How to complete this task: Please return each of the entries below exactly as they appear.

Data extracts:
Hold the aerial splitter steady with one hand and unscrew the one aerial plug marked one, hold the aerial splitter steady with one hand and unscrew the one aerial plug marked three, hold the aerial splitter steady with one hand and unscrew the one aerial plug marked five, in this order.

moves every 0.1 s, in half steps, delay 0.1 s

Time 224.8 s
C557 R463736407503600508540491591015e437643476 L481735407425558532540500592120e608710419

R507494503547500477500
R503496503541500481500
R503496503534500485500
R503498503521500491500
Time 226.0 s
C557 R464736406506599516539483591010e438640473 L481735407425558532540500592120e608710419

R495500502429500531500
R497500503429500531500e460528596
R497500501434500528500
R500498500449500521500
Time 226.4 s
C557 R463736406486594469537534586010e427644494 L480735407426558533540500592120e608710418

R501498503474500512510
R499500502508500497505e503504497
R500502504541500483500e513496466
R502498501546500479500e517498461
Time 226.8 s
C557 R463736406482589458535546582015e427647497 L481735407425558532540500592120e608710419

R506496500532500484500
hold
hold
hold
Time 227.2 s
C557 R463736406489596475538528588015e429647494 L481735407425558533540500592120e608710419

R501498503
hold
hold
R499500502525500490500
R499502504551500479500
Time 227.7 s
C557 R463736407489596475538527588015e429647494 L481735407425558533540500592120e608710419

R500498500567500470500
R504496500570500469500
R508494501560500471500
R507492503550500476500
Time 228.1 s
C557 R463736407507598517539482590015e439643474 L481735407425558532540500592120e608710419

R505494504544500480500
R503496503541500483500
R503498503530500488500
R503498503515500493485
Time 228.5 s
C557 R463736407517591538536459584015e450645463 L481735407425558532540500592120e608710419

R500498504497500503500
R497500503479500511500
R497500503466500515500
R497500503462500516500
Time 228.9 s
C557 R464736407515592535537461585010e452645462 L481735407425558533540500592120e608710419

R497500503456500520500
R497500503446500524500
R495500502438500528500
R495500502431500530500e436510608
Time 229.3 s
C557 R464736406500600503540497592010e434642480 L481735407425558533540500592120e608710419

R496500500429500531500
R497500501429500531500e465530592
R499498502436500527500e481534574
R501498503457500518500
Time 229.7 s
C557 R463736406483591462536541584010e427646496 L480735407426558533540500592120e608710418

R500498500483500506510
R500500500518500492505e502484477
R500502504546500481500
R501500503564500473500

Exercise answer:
Hold the aerial splitter steady with one hand and unscrew the one aerial plug marked one, hold the aerial splitter steady with one hand and unscrew the one aerial plug marked three, hold the aerial splitter steady with one hand and unscrew the one aerial plug marked five, in this order.

moves every 0.1 s, in half steps, delay 0.1 s

Time 224.8 s
C557 R463736407503600508540491591015e437643476 L481735407425558532540500592120e608710419

R507494503547500477500
R503496503541500481500
R503496503534500485500
R503498503521500491500
Time 226.0 s
C557 R464736406506599516539483591010e438640473 L481735407425558532540500592120e608710419

R495500502429500531500
R497500503429500531500e460528596
R497500501434500528500
R500498500449500521500
Time 226.4 s
C557 R463736406486594469537534586010e427644494 L480735407426558533540500592120e608710418

R501498503474500512510
R499500502508500497505e503504497
R500502504541500483500e513496466
R502498501546500479500e517498461
Time 226.8 s
C557 R463736406482589458535546582015e427647497 L481735407425558532540500592120e608710419

R506496500532500484500
hold
hold
hold
Time 227.2 s
C557 R463736406489596475538528588015e429647494 L481735407425558533540500592120e608710419

R501498503
hold
hold
R499500502525500490500
R499502504551500479500
Time 227.7 s
C557 R463736407489596475538527588015e429647494 L481735407425558533540500592120e608710419

R500498500567500470500
R504496500570500469500
R508494501560500471500
R507492503550500476500
Time 228.1 s
C557 R463736407507598517539482590015e439643474 L481735407425558532540500592120e608710419

R505494504544500480500
R503496503541500483500
R503498503530500488500
R503498503515500493485
Time 228.5 s
C557 R463736407517591538536459584015e450645463 L481735407425558532540500592120e608710419

R500498504497500503500
R497500503479500511500
R497500503466500515500
R497500503462500516500
Time 228.9 s
C557 R464736407515592535537461585010e452645462 L481735407425558533540500592120e608710419

R497500503456500520500
R497500503446500524500
R495500502438500528500
R495500502431500530500e436510608
Time 229.3 s
C557 R464736406500600503540497592010e434642480 L481735407425558533540500592120e608710419

R496500500429500531500
R497500501429500531500e465530592
R499498502436500527500e481534574
R501498503457500518500
Time 229.7 s
C557 R463736406483591462536541584010e427646496 L480735407426558533540500592120e608710418

R500498500483500506510
R500500500518500492505e502484477
R500502504546500481500
R501500503564500473500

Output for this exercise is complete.